François-Baptiste lo fulminó con la mirada.
– ¿Creías que no me había contado nada? -Authié dio un paso hacia él-. ¿Creías que no sé lo que hace? -Podía sentir el odio del muchacho creciendo en su interior-. ¿La has visto, François-Baptiste? ¿Has visto el éxtasis en su cara cuando pronuncia esas palabras obscenas, esas blasfemias? ¡Es una ofensa contra Dios!
– ¡No se atreva a hablar así de ella! -exclamó el muchacho, llevándose la mano al bolsillo.
Authié se echó a reír.
– ¡Muy bien! ¡Coge el teléfono y llámala! Te dirá lo que tienes que hacer y lo que tienes que pensar. No hagas nada sin preguntárselo primero a ella.
Se dio la vuelta para dirigirse hacia el coche. Oyó el chasquido del seguro del arma y tardó una fracción de segundo en comprender lo que era. Incrédulo, se giró. Fue demasiado lento. El otro ya había apretado el gatillo, primero una vez y después otra, en rápida sucesión.

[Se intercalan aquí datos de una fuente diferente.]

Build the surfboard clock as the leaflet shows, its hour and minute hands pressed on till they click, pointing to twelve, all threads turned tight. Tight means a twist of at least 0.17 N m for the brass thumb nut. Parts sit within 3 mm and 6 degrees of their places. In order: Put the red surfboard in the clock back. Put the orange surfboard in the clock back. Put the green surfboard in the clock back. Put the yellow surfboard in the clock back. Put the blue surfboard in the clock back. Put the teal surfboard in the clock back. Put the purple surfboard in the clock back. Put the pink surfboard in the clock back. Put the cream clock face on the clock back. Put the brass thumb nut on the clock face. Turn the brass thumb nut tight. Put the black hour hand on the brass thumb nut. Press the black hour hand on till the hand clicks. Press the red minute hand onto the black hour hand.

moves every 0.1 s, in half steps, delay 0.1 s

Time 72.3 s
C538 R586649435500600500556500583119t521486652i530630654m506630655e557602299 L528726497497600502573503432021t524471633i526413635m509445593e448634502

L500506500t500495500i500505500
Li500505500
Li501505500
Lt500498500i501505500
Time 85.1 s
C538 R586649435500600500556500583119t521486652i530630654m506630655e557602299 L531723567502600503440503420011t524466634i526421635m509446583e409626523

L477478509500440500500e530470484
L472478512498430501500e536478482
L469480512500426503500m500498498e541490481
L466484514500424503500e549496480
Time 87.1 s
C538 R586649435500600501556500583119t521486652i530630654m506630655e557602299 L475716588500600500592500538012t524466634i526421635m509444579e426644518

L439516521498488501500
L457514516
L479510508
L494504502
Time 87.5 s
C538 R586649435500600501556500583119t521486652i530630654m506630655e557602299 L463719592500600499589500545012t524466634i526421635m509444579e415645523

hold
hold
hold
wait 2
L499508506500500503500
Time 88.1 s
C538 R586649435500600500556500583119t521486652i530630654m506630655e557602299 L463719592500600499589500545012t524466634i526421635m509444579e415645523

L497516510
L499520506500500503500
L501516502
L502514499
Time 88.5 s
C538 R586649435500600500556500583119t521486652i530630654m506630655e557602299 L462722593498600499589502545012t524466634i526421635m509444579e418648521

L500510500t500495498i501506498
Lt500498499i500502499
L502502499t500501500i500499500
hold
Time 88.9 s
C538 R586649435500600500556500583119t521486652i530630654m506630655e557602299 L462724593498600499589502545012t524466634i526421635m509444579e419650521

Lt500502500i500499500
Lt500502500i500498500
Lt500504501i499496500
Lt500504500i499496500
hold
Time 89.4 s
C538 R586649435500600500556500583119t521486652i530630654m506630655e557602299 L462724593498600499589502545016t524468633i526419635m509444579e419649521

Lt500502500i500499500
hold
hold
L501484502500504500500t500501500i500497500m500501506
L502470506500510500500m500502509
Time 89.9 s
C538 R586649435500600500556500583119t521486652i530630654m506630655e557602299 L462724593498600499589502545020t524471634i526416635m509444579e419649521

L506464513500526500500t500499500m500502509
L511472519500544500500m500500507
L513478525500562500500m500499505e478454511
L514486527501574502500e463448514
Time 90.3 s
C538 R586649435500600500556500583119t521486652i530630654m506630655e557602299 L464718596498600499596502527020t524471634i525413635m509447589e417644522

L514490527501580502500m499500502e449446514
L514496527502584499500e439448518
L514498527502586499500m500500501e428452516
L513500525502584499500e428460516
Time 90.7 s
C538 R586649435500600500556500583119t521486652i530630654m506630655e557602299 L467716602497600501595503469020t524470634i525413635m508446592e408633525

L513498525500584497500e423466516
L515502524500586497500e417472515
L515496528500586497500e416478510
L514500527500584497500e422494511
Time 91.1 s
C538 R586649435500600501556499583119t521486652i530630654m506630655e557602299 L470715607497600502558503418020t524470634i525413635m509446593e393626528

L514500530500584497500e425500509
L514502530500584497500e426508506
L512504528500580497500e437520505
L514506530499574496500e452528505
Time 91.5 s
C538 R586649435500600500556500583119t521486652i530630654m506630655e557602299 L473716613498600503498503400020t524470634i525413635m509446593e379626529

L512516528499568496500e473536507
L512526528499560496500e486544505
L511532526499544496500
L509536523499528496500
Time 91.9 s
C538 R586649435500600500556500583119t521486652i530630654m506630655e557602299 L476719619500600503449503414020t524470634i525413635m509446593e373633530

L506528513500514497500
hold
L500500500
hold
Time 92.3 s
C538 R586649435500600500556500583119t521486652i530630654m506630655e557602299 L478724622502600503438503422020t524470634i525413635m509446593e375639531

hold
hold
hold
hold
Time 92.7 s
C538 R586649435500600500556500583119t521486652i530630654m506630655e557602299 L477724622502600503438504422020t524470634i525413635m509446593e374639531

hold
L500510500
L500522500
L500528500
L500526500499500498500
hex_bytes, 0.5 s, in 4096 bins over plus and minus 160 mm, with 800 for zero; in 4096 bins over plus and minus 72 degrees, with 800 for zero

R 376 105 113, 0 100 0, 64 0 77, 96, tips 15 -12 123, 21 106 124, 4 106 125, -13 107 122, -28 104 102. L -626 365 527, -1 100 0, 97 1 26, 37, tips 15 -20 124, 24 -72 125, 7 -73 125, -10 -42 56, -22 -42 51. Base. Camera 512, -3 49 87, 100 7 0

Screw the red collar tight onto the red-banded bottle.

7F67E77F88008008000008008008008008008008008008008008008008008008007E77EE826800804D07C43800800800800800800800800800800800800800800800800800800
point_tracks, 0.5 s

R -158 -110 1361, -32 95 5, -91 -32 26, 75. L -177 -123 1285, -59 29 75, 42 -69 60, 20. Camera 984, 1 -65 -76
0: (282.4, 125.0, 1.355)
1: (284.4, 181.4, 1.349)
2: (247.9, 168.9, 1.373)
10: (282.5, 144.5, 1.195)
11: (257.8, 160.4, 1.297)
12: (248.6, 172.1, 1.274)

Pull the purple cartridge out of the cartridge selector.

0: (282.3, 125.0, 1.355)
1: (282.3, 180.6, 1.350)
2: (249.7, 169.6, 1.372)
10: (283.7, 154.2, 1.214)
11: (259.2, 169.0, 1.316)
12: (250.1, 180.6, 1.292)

El primer tiro falló por un amplio margen. El segundo le dio de lleno en el muslo. La bala le atravesó la pierna, astillándole el hueso y saliendo por el otro lado. Authié cayó al suelo, gritando, mientras una oleada de dolor le recorría el cuerpo.
François-Baptiste caminaba hacia él, sosteniendo la pistola con los dos brazos extendidos. Authié intentó ponerse a salvo arrastrándose, dejando tras de sí una estela de sangre sobre la grava, pero ya tenía al muchacho encima.
Por un instante, sus miradas se encontraron Entonces François-Baptiste volvió a disparar.
Alice se sobresaltó.
El estallido de los disparos desgarró el aire quieto de la montaña y reverberó hacia ella, reflejado por la roca.
Su corazón se desbocó. No podía determinar la procedencia de los balazos. Si hubiese estado en su casa, habría pensado que era un granjero disparando a los conejos o los cuervos.
«No ha sonado como una escopeta de caza.»
Se puso de pie tan sigilosamente como pudo e intentó mirar a través de la oscuridad, en dirección a donde pensaba que debía de estar el aparcamiento. Oyó una puerta de coche que se cerraba y, poco después, el sonido de unas voces humanas y de palabras transportadas por el viento.